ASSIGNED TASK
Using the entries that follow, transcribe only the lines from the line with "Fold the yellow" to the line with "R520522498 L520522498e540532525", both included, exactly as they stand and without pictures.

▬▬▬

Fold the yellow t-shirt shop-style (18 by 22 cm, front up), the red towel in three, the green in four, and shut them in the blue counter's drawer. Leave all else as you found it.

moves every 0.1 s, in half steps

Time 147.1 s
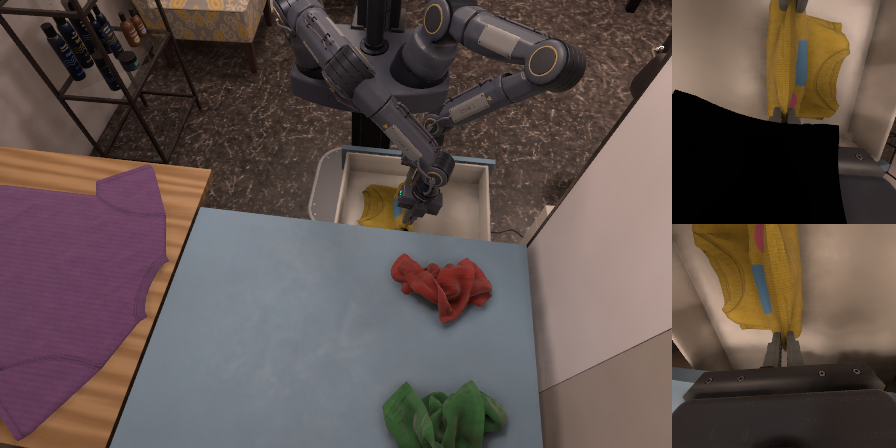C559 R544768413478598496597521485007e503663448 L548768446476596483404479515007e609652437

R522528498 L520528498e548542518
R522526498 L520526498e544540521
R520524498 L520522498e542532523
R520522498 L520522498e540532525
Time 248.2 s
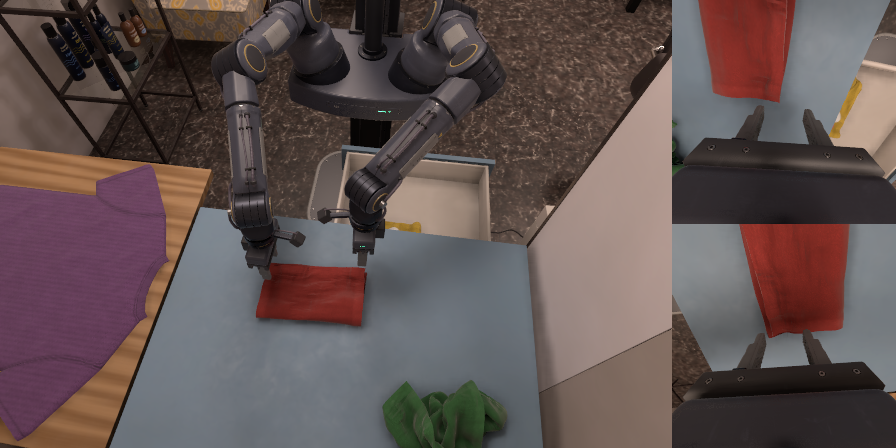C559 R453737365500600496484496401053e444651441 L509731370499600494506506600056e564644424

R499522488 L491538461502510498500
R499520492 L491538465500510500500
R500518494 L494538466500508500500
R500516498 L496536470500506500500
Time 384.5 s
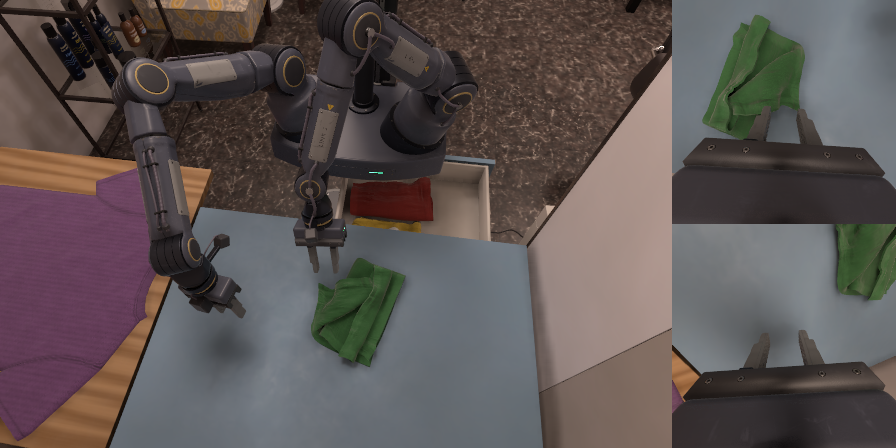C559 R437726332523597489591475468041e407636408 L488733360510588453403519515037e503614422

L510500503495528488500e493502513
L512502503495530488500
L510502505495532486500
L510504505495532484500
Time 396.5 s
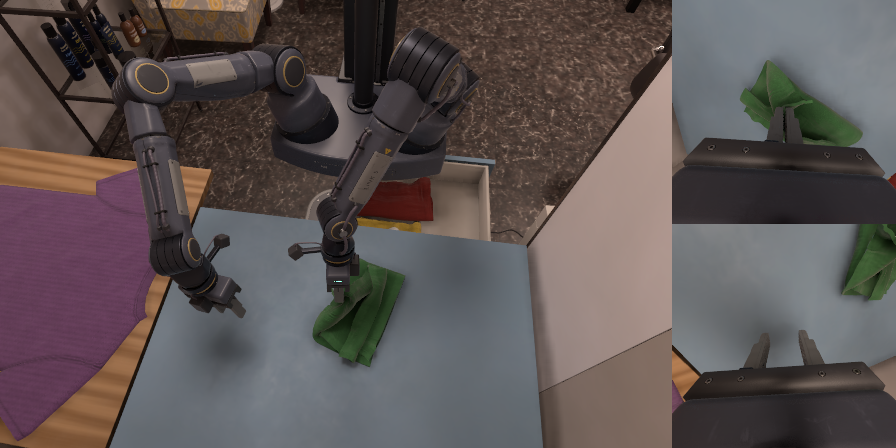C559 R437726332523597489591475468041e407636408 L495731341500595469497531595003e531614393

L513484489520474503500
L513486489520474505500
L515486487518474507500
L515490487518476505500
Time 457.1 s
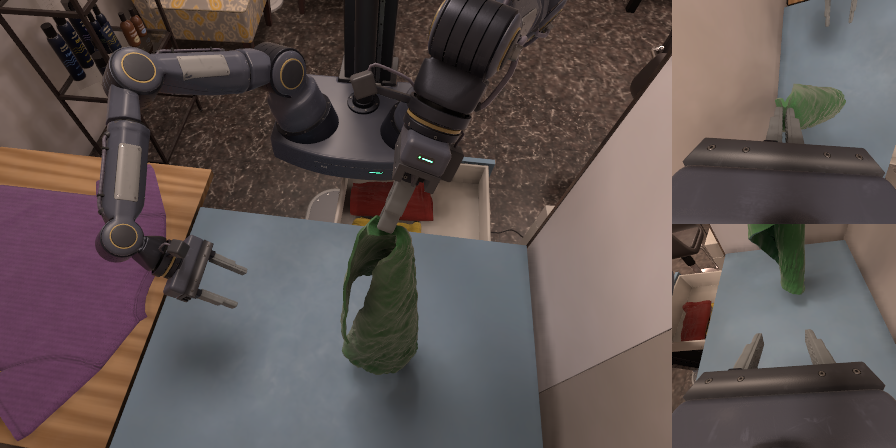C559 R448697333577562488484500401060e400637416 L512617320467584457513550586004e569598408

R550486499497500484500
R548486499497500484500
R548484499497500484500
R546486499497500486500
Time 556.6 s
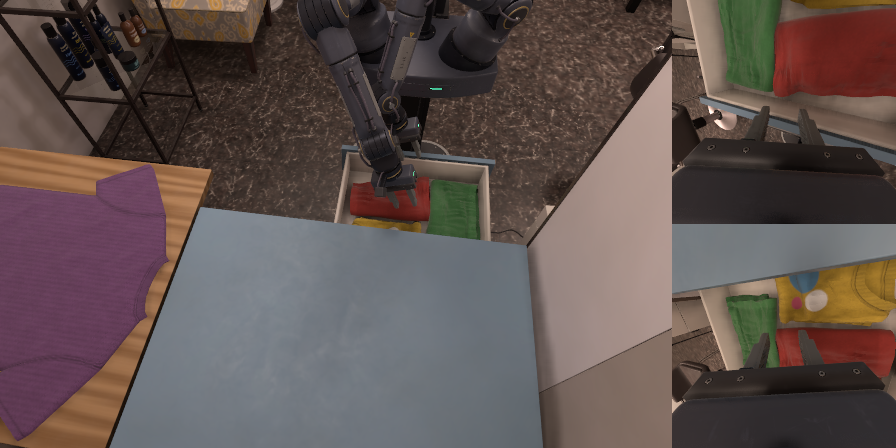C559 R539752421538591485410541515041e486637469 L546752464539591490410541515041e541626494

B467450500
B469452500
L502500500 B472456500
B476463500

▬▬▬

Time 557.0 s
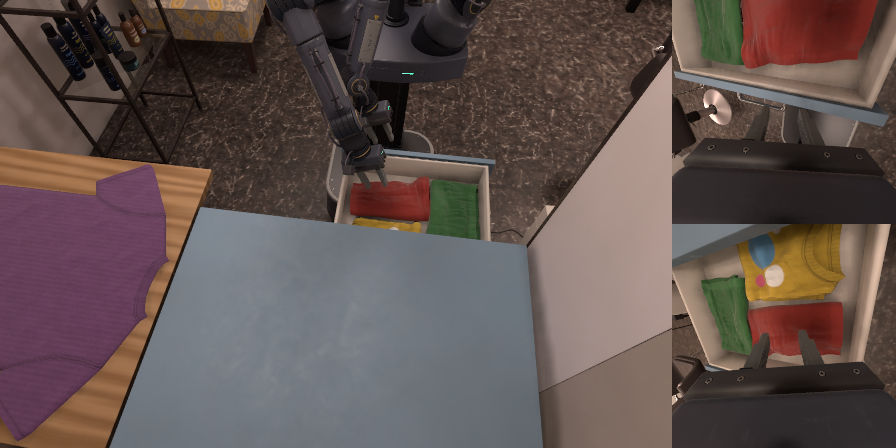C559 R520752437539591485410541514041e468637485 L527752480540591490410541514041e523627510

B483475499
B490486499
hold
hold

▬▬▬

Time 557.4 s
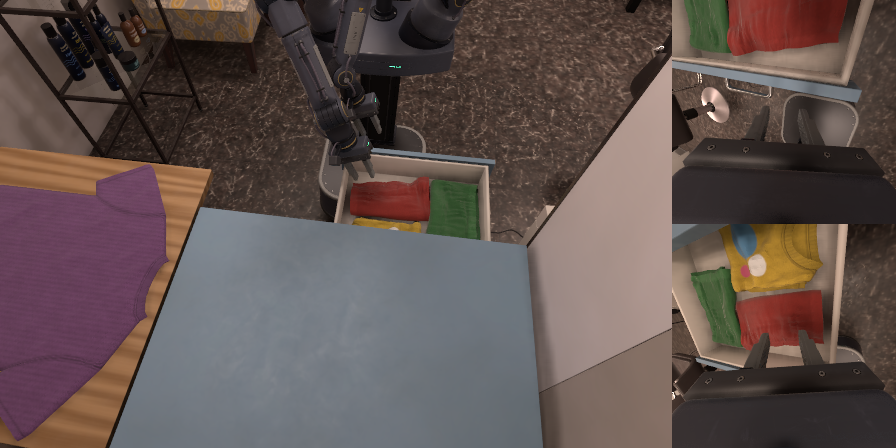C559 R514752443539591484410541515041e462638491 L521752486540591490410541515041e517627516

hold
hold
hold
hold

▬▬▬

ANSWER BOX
Fold the yellow t-shirt shop-style (18 by 22 cm, front up), the red towel in three, the green in four, and shut them in the blue counter's drawer. Leave all else as you found it.

moves every 0.1 s, in half steps

Time 147.1 s
C559 R544768413478598496597521485007e503663448 L548768446476596483404479515007e609652437

R522528498 L520528498e548542518
R522526498 L520526498e544540521
R520524498 L520522498e542532523
R520522498 L520522498e540532525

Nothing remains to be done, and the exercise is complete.